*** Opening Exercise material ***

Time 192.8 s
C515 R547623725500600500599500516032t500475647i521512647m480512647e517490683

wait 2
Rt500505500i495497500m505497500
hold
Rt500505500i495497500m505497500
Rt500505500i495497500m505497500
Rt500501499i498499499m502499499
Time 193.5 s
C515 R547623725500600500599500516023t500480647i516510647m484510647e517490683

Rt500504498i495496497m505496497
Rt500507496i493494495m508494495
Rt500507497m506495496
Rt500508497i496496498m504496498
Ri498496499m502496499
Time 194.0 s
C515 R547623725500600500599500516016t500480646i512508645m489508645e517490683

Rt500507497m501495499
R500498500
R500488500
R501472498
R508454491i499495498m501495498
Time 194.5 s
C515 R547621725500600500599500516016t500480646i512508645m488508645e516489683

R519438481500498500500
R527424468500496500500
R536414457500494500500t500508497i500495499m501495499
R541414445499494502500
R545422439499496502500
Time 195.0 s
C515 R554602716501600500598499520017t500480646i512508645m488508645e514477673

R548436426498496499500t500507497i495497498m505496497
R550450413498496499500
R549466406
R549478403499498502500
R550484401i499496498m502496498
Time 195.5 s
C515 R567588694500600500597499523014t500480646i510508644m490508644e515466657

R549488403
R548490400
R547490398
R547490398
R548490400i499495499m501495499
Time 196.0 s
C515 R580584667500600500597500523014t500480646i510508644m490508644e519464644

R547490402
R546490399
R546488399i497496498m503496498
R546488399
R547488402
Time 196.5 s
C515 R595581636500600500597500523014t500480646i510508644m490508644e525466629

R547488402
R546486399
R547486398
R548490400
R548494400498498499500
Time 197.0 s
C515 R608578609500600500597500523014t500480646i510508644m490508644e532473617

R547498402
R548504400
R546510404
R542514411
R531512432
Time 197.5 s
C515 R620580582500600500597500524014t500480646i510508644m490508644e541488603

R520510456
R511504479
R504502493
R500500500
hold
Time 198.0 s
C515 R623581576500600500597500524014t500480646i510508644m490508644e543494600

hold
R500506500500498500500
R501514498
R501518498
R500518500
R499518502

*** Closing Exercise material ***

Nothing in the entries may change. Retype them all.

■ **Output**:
Time 192.8 s
C515 R547623725500600500599500516032t500475647i521512647m480512647e517490683

wait 2
Rt500505500i495497500m505497500
hold
Rt500505500i495497500m505497500
Rt500505500i495497500m505497500
Rt500501499i498499499m502499499
Time 193.5 s
C515 R547623725500600500599500516023t500480647i516510647m484510647e517490683

Rt500504498i495496497m505496497
Rt500507496i493494495m508494495
Rt500507497m506495496
Rt500508497i496496498m504496498
Ri498496499m502496499
Time 194.0 s
C515 R547623725500600500599500516016t500480646i512508645m489508645e517490683

Rt500507497m501495499
R500498500
R500488500
R501472498
R508454491i499495498m501495498
Time 194.5 s
C515 R547621725500600500599500516016t500480646i512508645m488508645e516489683

R519438481500498500500
R527424468500496500500
R536414457500494500500t500508497i500495499m501495499
R541414445499494502500
R545422439499496502500
Time 195.0 s
C515 R554602716501600500598499520017t500480646i512508645m488508645e514477673

R548436426498496499500t500507497i495497498m505496497
R550450413498496499500
R549466406
R549478403499498502500
R550484401i499496498m502496498
Time 195.5 s
C515 R567588694500600500597499523014t500480646i510508644m490508644e515466657

R549488403
R548490400
R547490398
R547490398
R548490400i499495499m501495499
Time 196.0 s
C515 R580584667500600500597500523014t500480646i510508644m490508644e519464644

R547490402
R546490399
R546488399i497496498m503496498
R546488399
R547488402
Time 196.5 s
C515 R595581636500600500597500523014t500480646i510508644m490508644e525466629

R547488402
R546486399
R547486398
R548490400
R548494400498498499500
Time 197.0 s
C515 R608578609500600500597500523014t500480646i510508644m490508644e532473617

R547498402
R548504400
R546510404
R542514411
R531512432
Time 197.5 s
C515 R620580582500600500597500524014t500480646i510508644m490508644e541488603

R520510456
R511504479
R504502493
R500500500
hold
Time 198.0 s
C515 R623581576500600500597500524014t500480646i510508644m490508644e543494600

hold
R500506500500498500500
R501514498
R501518498
R500518500
R499518502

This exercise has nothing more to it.